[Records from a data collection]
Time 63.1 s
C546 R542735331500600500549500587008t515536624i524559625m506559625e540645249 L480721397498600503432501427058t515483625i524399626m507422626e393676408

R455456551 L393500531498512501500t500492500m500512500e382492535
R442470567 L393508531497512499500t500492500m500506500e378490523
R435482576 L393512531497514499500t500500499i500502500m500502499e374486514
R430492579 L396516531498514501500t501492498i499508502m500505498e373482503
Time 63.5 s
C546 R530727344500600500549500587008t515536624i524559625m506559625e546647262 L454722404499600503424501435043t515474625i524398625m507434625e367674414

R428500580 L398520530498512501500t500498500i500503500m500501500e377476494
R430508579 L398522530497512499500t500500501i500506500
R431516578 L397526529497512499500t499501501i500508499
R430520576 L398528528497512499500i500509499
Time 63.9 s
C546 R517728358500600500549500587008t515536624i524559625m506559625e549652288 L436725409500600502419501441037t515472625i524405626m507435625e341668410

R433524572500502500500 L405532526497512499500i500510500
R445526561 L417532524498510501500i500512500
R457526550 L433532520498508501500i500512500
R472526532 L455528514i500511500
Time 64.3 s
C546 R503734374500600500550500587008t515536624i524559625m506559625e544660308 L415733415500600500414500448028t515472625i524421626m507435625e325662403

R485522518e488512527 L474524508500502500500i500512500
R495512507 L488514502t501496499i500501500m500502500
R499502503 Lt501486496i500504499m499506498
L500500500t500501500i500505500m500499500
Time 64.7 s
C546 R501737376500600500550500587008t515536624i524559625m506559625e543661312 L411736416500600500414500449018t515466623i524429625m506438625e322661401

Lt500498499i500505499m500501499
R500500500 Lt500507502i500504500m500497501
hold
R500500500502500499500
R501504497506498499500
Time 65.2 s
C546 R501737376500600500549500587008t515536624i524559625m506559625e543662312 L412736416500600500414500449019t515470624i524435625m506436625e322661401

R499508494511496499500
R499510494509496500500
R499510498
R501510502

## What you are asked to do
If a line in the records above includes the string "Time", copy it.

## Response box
Time 63.1 s
Time 63.5 s
Time 63.9 s
Time 64.3 s
Time 64.7 s
Time 65.2 s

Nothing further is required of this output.